Hardly any of us can become energetically independent and quite viable for the simple reason that it is too expensive and almost impossible. It is as if you want to drive a car on gasoline, that there are no gas stations or you want to be heated on electricity and there is no electrical network. The system, not the individuals, is the one that allows us to switch to better, more efficient and cleaner technology. We want our system to make use energy from renewable sources (eg wind and solar power plants), waste separation, compost, biogas and all that enables us to maintain the well-being of civilization, develop the economy, but at the same time do it in a sustainable way that does not destroy the environment from which we live.
Finally, the right of every Croatian citizen to be for or against oil drilling in the Adriatic and no one can condemn you for you or your attitude. However, the right of each citizen is to gain information about potential risks, potential gains and possible consequences before making their own decision. Finally, given the economic and emotional importance of the Adriatic for all of us, our right is, that the Government should be for an opinion instead of making decisions in closed sessions and then serving us as a final reality.

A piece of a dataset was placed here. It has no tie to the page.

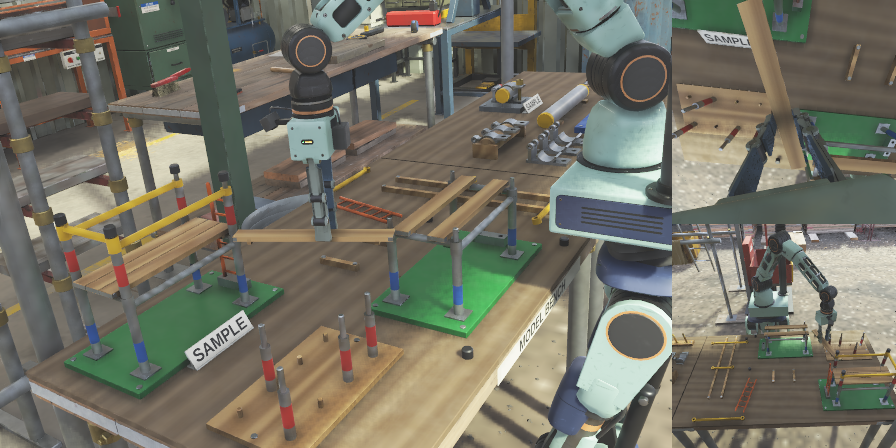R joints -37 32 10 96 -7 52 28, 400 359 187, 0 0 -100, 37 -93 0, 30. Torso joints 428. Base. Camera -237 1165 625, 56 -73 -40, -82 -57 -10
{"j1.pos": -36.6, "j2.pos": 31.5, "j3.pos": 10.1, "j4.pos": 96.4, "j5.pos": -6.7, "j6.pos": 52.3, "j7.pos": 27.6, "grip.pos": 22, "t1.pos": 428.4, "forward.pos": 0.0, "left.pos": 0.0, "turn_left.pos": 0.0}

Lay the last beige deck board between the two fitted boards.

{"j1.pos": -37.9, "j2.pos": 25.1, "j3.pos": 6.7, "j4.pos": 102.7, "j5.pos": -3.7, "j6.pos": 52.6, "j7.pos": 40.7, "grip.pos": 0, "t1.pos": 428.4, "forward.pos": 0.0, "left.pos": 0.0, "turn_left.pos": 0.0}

Mosor Prvan, B.Sc. biology and ecology
SOS for the Adriatic / Association Sunce
What is SOS for the Adriatic?
SOS for Adriatic is a campaign to preserve the entire Adriatic from oil pollution, not just stopping the planned activities in Croatia, but also accelerating the ending of existing production on the Italian side.
The Green Campaign is led by the Associations from the National Environmental Network Green Forum: Green Action (Zagreb), Sunce (Split), Green Istria (Pula), Žmergo (Opatija) and BIOM (Zagreb) in cooperation with Greenpeace Croatia and WWF Adria.